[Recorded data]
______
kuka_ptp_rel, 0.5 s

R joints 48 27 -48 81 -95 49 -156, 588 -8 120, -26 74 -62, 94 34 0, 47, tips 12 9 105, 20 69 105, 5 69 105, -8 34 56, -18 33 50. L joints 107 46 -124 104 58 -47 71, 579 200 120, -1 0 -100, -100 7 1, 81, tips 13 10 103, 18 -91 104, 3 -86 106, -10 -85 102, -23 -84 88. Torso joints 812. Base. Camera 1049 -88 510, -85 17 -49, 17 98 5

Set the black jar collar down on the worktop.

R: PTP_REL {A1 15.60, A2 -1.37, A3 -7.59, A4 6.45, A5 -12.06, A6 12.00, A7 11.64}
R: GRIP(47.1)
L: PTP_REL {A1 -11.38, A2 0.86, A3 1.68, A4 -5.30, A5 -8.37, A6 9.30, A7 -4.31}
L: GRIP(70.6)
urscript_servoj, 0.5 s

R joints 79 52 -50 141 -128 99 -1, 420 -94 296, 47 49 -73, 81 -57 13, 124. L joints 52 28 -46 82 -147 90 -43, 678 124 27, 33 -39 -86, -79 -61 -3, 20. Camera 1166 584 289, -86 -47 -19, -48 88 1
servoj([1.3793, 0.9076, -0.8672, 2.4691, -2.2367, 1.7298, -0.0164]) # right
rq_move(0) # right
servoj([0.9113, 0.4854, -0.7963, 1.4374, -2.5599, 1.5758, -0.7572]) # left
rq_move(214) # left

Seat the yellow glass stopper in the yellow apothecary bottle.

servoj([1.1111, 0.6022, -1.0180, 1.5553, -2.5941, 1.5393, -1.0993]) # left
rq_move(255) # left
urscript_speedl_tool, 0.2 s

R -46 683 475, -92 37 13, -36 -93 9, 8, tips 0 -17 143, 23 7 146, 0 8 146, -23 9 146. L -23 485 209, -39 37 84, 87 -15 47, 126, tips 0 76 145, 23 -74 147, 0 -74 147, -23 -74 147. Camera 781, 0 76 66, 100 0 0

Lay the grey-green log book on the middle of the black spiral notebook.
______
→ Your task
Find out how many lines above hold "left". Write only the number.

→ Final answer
4